$ cat post/debugging-with-a-dash-of-python:-a-day-in-the-life-of-2003.md

Debugging with a Dash of Python: A Day in the Life of 2003


November 24th, 2003. The air is crisp, and the leaves have just begun to change their hues from green to amber. I’ve been at this job for about two years now—engineering manager by day, platform engineer by night—and it’s a balancing act. Debugging issues in our web app feels like solving a puzzle where every piece is a different language or framework.

Today’s morning meeting was lively. One of the backend developers presented an interesting issue: our application wasn’t handling session data correctly on certain pages. I had to go deep into the code, which, as usual, involved a mix of Python and Perl—two languages that coexist in a way only open-source communities can manage.

I sat down with my trusty machine and started looking through the logs. The error messages were vague, but the stack traces hinted at some sort of memory leak or race condition. I decided to start by examining the session handling code, which was a mix of Python scripts running on top of Apache and Perl scripts interfacing with MySQL.

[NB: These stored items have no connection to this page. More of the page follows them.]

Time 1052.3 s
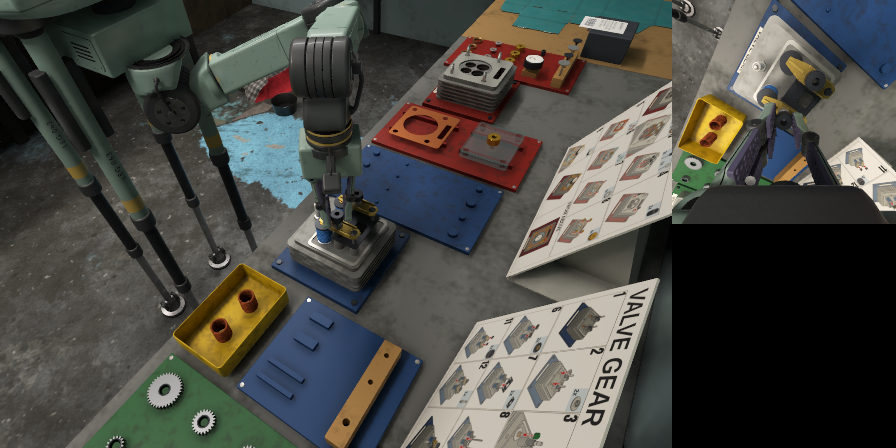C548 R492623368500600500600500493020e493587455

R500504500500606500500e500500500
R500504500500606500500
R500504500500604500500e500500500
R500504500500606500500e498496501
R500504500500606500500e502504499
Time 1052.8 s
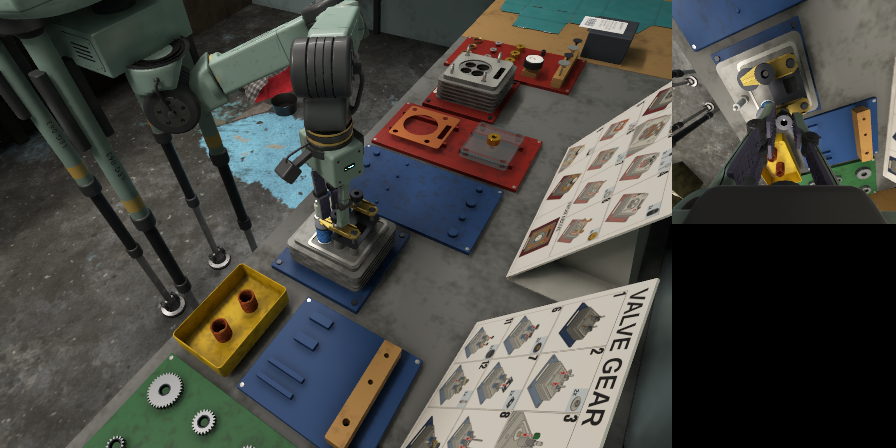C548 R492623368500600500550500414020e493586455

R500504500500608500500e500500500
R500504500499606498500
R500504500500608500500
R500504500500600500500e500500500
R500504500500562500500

As I drilled down into the codebase, I realized that the issue wasn’t isolated in one file but spanned multiple layers. There were interactions between different components—Python scripts sending requests to Perl scripts, which then interacted with the database. The complexity of the system was a double-edged sword: it was powerful, but it also made debugging more challenging.

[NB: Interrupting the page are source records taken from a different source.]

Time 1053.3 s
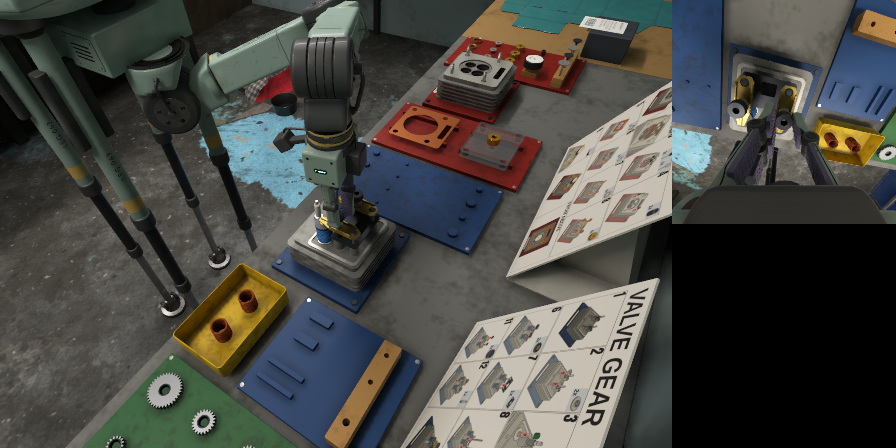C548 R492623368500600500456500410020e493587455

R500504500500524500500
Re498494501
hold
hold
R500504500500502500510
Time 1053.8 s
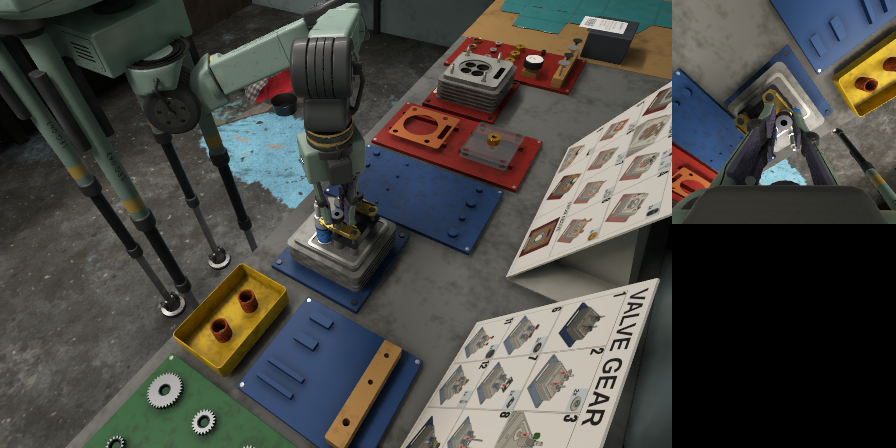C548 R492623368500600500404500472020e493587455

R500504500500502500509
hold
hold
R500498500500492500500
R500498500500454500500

I wrote a quick script using Python’s pdb (the debugger) to step through the code and trace where data was being altered or lost. It’s amazing how a simple print statement can make such a difference. The real issue turned out to be a subtle race condition in our session handling logic, which wasn’t easily visible without detailed tracing.

While I was working on this, my colleague brought up an interesting point: we should consider rewriting some of the Perl scripts using Python. He argued that Python would be more maintainable and easier to debug. This sparked a debate about the future direction of our platform. Some were skeptical, while others saw the value in modernizing.

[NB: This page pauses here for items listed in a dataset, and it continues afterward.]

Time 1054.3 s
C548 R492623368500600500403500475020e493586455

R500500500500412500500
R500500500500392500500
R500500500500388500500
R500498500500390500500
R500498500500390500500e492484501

After some heated discussion, we decided to take it slow. We wouldn’t rewrite everything at once but would start by gradually moving critical scripts over. It’s not always easy to convince everyone to change their ways, especially when they’re comfortable with what they know. But sometimes, these small steps lead to significant improvements down the line.

In the afternoon, I presented our findings and proposed solution to the team. We agreed on a plan: add more logging, refine our race condition handling, and begin the process of modernizing some parts of the system. It’s moments like these that remind me why I love this job—there’s always something new to learn and improve.

The evening came quickly, and with it, the usual rush of work wrapping up and team members heading home. As I sat at my desk, reviewing notes for tomorrow, I couldn’t help but feel grateful. The tech landscape was shifting rapidly, and being part of a company that embraced change and improvement felt rewarding. Even though there were challenges, the sense of progress was palpable.

As I closed my laptop, I realized how far we’ve come since the days when I first joined. From the early days of LAMP stacks to now, technology has evolved so much. But one thing remains constant: the satisfaction of solving a tough problem and making something better.

Happy Thanksgiving, everyone!


That was a day in 2003, and it feels like just yesterday. The tech world is always moving forward, but there’s still plenty of value in the lessons from those early days.